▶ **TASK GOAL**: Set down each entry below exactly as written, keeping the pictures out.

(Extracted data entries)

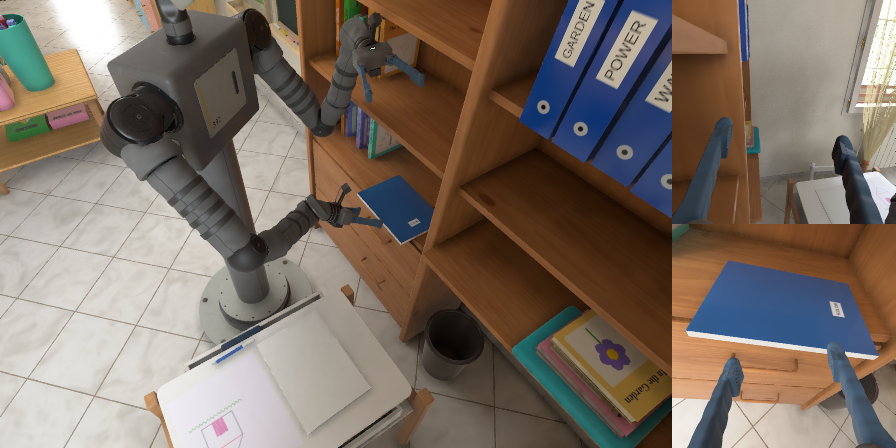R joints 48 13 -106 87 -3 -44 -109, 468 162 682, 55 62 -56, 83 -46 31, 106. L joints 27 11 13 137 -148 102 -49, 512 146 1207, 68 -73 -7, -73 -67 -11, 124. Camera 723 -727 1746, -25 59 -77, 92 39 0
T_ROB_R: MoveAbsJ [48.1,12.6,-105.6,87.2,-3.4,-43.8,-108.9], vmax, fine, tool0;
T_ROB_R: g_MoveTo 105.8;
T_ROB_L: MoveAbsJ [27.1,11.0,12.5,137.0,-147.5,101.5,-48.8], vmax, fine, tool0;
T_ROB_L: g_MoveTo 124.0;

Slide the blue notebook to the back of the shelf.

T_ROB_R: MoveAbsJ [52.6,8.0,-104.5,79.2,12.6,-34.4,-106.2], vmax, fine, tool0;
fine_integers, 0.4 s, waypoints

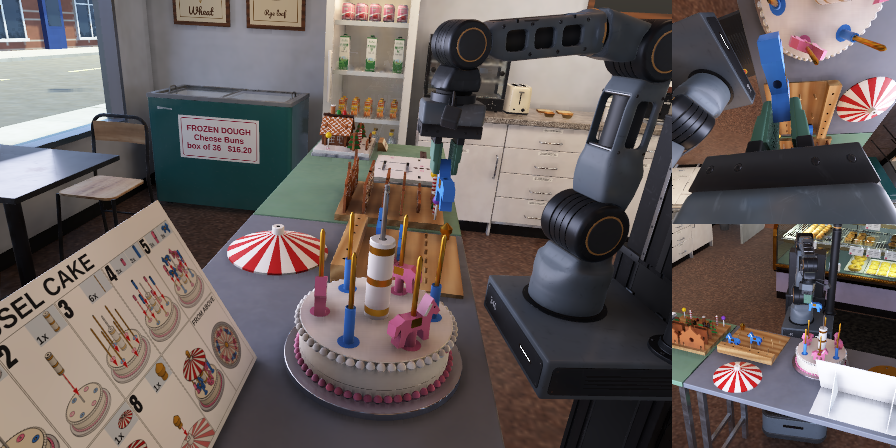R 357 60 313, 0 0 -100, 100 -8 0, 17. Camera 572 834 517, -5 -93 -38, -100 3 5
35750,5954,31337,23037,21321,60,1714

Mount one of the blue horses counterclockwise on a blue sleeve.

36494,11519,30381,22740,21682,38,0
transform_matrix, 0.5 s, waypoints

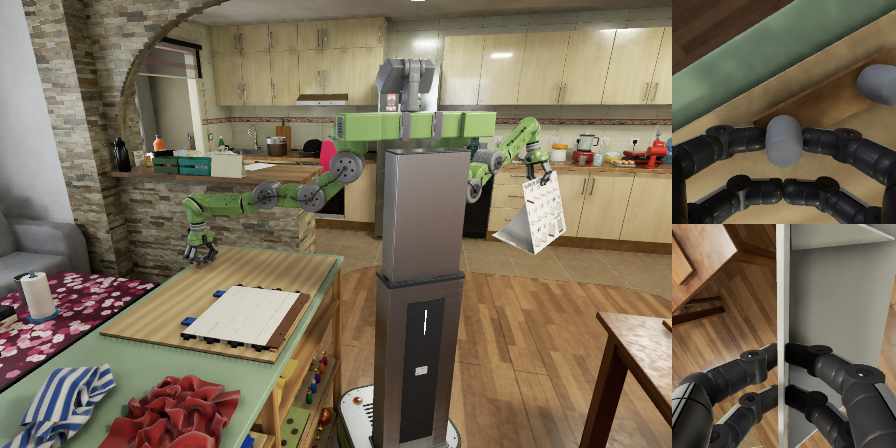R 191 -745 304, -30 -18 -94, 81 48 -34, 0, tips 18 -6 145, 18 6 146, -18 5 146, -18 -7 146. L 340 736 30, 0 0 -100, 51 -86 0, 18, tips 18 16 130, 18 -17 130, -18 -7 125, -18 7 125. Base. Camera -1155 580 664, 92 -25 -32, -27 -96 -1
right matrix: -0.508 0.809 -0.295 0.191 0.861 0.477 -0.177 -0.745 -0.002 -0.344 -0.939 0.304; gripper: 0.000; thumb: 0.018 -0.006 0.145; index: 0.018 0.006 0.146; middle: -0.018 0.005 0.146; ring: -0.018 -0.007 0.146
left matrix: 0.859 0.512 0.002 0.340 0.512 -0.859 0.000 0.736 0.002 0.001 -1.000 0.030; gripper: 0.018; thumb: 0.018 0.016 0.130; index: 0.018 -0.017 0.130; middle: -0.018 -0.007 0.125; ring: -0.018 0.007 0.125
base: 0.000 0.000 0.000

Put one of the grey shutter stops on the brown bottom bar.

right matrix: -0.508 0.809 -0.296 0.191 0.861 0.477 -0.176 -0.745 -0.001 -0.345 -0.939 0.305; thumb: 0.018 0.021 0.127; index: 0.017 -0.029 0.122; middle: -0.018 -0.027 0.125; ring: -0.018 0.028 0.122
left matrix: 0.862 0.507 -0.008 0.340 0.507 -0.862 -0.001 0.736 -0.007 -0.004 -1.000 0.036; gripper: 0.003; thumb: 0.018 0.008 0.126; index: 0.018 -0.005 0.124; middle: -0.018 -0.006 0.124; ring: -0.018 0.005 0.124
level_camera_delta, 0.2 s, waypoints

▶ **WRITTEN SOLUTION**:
R joints 48 13 -106 87 -3 -44 -109, 468 162 682, 55 62 -56, 83 -46 31, 106. L joints 27 11 13 137 -148 102 -49, 512 146 1207, 68 -73 -7, -73 -67 -11, 124. Camera 723 -727 1746, -25 59 -77, 92 39 0
T_ROB_R: MoveAbsJ [48.1,12.6,-105.6,87.2,-3.4,-43.8,-108.9], vmax, fine, tool0;
T_ROB_R: g_MoveTo 105.8;
T_ROB_L: MoveAbsJ [27.1,11.0,12.5,137.0,-147.5,101.5,-48.8], vmax, fine, tool0;
T_ROB_L: g_MoveTo 124.0;

Slide the blue notebook to the back of the shelf.

T_ROB_R: MoveAbsJ [52.6,8.0,-104.5,79.2,12.6,-34.4,-106.2], vmax, fine, tool0;
fine_integers, 0.4 s, waypoints

R 357 60 313, 0 0 -100, 100 -8 0, 17. Camera 572 834 517, -5 -93 -38, -100 3 5
35750,5954,31337,23037,21321,60,1714

Mount one of the blue horses counterclockwise on a blue sleeve.

36494,11519,30381,22740,21682,38,0
transform_matrix, 0.5 s, waypoints

R 191 -745 304, -30 -18 -94, 81 48 -34, 0, tips 18 -6 145, 18 6 146, -18 5 146, -18 -7 146. L 340 736 30, 0 0 -100, 51 -86 0, 18, tips 18 16 130, 18 -17 130, -18 -7 125, -18 7 125. Base. Camera -1155 580 664, 92 -25 -32, -27 -96 -1
right matrix: -0.508 0.809 -0.295 0.191 0.861 0.477 -0.177 -0.745 -0.002 -0.344 -0.939 0.304; gripper: 0.000; thumb: 0.018 -0.006 0.145; index: 0.018 0.006 0.146; middle: -0.018 0.005 0.146; ring: -0.018 -0.007 0.146
left matrix: 0.859 0.512 0.002 0.340 0.512 -0.859 0.000 0.736 0.002 0.001 -1.000 0.030; gripper: 0.018; thumb: 0.018 0.016 0.130; index: 0.018 -0.017 0.130; middle: -0.018 -0.007 0.125; ring: -0.018 0.007 0.125
base: 0.000 0.000 0.000

Put one of the grey shutter stops on the brown bottom bar.

right matrix: -0.508 0.809 -0.296 0.191 0.861 0.477 -0.176 -0.745 -0.001 -0.345 -0.939 0.305; thumb: 0.018 0.021 0.127; index: 0.017 -0.029 0.122; middle: -0.018 -0.027 0.125; ring: -0.018 0.028 0.122
left matrix: 0.862 0.507 -0.008 0.340 0.507 -0.862 -0.001 0.736 -0.007 -0.004 -1.000 0.036; gripper: 0.003; thumb: 0.018 0.008 0.126; index: 0.018 -0.005 0.124; middle: -0.018 -0.006 0.124; ring: -0.018 0.005 0.124
level_camera_delta, 0.2 s, waypoints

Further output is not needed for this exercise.